GWW/scsnv

How do I...

gitUser128954 opened this issue · 1 comments

I think this is a great implementation of a fundamental concept with clear utility. But, how do I read the data from a "serialized python flammkuchen" file into R? Is there a clean handoff from a flammkuchen file to downstream analysis pipeline(s)? Any recommendations on how to identify cell clusters from the mutation and expression data (via R or ‘not R’)?

GWW commented

Hi,

I do have a subcommand for scsnvmisc that will convert the annotated pileup h5 file to a reference and alternative counts in market matrix format and a vcf file. I don't use R very much but I am sure there are libraries that can parse the vcf and market matrix files.
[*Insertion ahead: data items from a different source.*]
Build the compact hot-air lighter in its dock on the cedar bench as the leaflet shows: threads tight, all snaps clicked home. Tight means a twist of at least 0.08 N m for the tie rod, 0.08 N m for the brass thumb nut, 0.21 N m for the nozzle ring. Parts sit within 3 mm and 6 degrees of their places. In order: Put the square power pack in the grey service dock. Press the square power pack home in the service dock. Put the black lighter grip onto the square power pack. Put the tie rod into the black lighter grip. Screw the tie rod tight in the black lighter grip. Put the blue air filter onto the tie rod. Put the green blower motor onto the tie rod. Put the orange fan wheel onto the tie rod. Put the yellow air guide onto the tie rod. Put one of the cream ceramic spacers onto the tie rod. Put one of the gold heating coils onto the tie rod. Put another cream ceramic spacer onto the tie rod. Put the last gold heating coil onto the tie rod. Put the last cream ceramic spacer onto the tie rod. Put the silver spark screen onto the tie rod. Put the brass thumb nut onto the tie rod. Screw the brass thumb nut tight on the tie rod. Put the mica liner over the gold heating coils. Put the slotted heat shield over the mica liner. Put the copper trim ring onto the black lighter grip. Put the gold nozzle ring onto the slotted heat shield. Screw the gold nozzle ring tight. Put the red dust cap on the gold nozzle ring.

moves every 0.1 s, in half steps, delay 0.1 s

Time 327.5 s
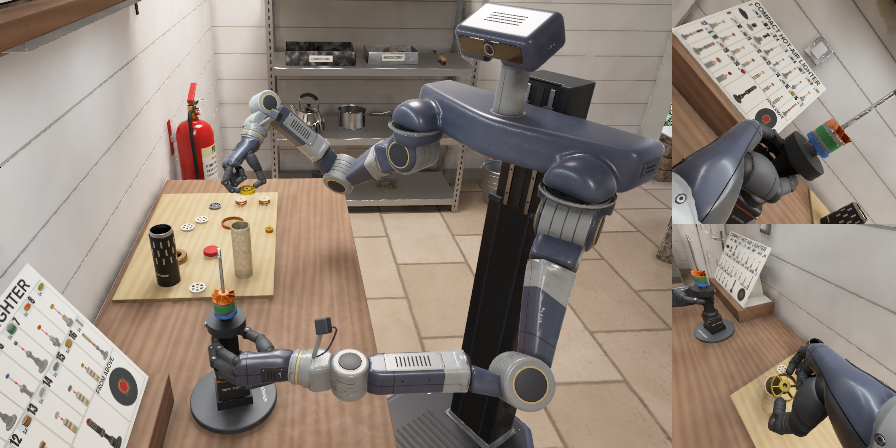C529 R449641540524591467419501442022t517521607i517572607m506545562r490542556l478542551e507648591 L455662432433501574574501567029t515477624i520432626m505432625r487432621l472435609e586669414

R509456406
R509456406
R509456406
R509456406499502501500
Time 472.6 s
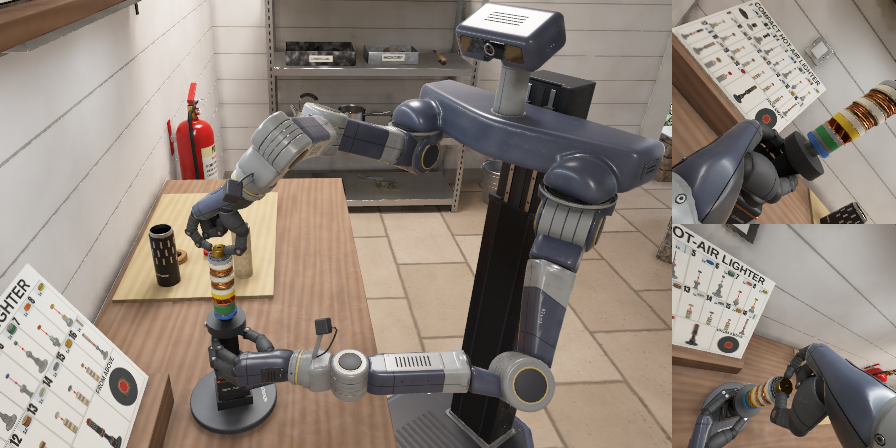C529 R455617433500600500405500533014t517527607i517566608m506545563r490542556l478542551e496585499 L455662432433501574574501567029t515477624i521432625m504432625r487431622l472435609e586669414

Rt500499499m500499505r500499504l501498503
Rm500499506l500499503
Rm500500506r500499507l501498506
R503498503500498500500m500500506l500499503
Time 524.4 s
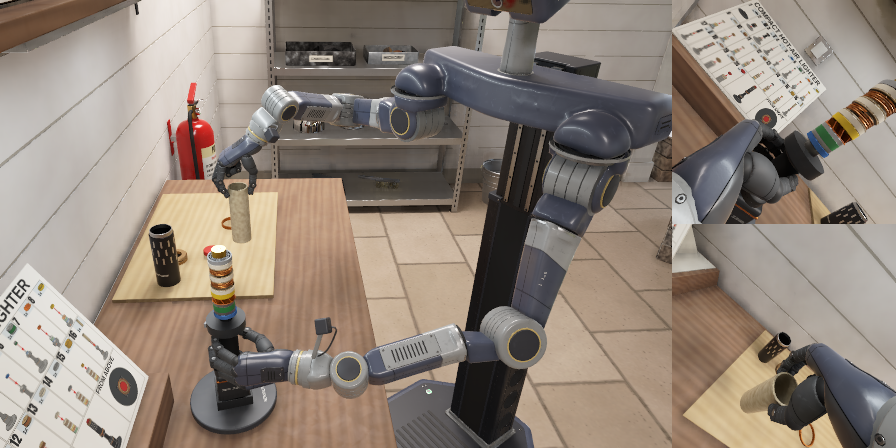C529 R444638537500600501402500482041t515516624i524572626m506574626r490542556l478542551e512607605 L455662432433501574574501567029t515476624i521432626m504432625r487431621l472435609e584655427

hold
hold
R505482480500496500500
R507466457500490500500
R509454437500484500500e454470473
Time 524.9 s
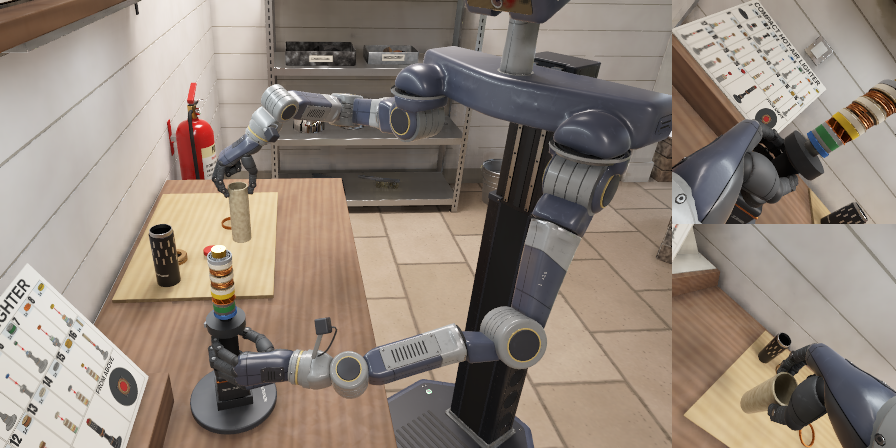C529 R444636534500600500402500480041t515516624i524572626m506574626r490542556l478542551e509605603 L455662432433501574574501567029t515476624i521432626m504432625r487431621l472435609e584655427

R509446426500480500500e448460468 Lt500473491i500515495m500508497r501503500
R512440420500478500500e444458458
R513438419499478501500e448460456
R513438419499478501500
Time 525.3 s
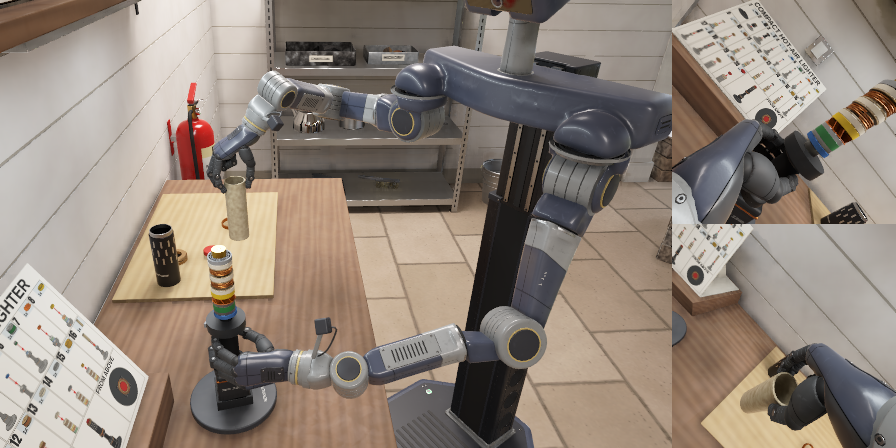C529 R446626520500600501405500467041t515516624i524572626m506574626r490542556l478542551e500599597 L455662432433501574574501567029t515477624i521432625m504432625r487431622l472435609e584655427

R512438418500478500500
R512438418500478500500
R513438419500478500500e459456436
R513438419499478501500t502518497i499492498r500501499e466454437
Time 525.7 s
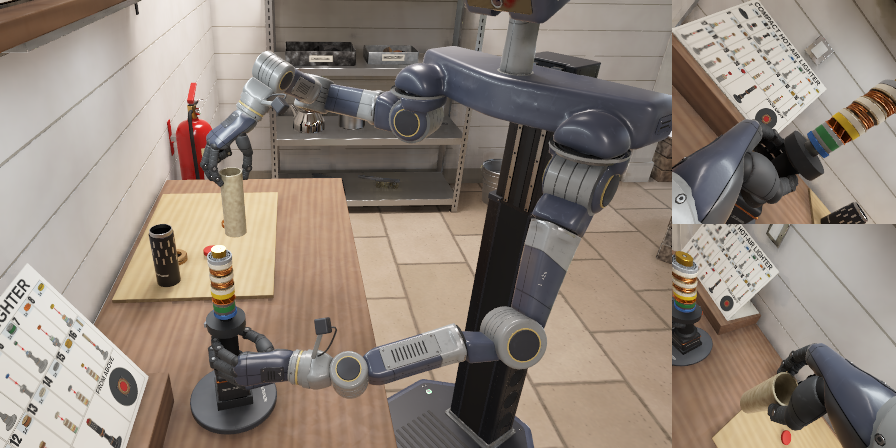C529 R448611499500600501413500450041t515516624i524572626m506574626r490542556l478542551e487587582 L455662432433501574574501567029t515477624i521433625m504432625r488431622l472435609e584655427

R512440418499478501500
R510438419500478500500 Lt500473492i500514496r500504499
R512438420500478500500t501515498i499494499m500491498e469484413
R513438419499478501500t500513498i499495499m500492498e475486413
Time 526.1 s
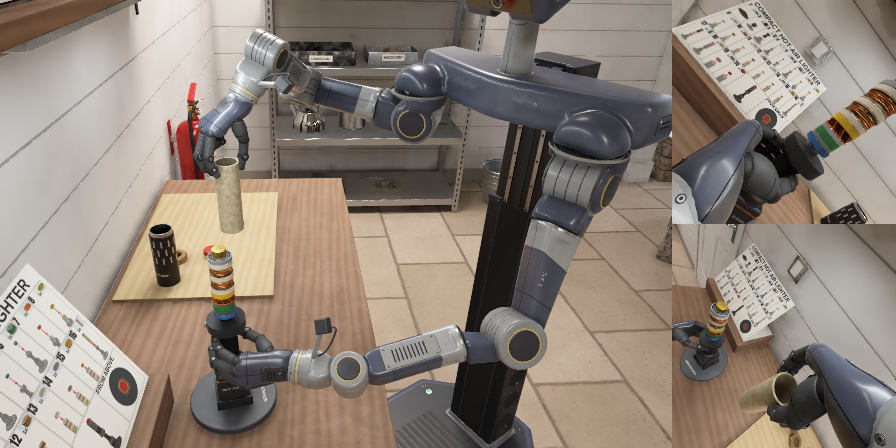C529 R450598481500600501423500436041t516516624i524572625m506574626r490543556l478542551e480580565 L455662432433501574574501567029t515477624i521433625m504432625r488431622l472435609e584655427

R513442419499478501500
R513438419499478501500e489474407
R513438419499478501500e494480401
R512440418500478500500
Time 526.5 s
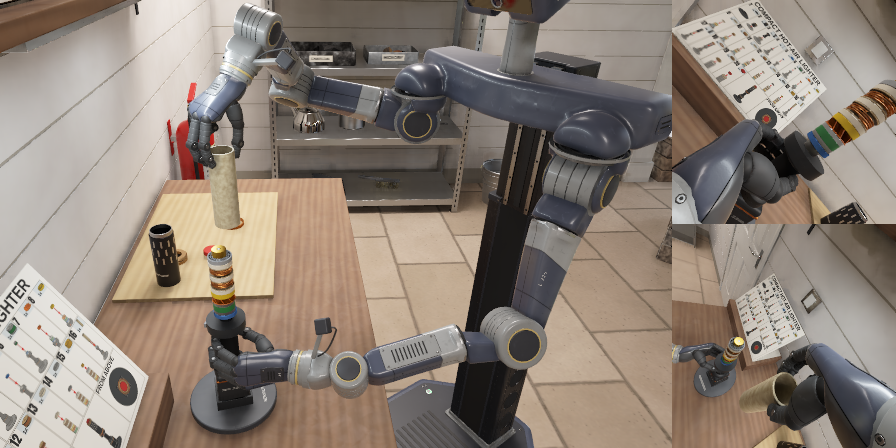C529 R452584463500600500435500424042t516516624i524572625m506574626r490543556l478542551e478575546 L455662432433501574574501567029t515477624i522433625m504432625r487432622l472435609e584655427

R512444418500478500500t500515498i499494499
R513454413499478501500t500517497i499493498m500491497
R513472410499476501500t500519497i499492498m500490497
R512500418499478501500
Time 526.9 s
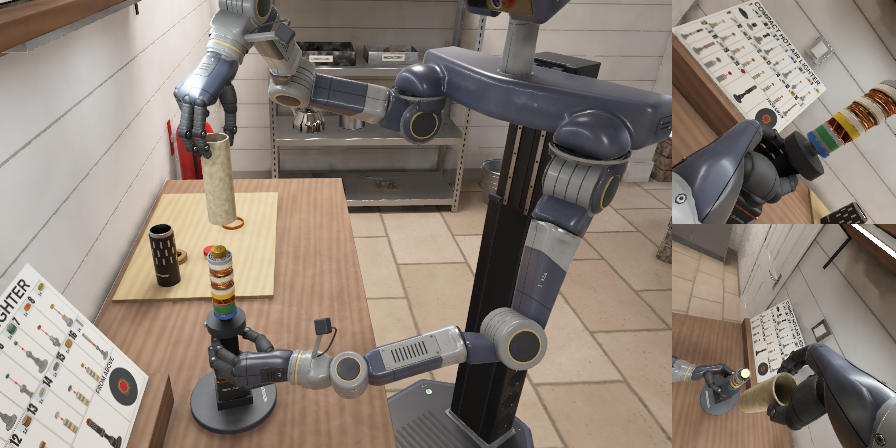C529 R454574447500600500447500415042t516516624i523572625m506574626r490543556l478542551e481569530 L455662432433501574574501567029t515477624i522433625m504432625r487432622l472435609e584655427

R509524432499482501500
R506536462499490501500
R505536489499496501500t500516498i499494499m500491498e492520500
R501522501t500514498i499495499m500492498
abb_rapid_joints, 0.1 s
The pileup annotate tool also writes an annotated text file with information about each SNV (pileup_passed_snvs.txt.gz). It does require a tab separated chromsome lengths text file for the vcf header. You can generate this file from a samtools faidx indexed file:

samtools faidx genome.fa
cut -f 1,2,3 genome.fa.fai > chrom_lengths.txt

For example, this will write all sites that do not overlap annotated RNA edits:

scsnvmisc snv2vcfmtx -r chrom_lenghts.txt -f genome.fa -o output_folder -e -c pileup_annotated.h5

This will produce:

output_folder/barcodes.txt #list of barcodes
output_folder/snvs.vcf #basic SNV vcf file
output_folder/refs.mtx #Reference count market matrix file
output_folder/alts.mtx #Alternative count market matrix file

Unfortunately, I have not done much work clustering mutations.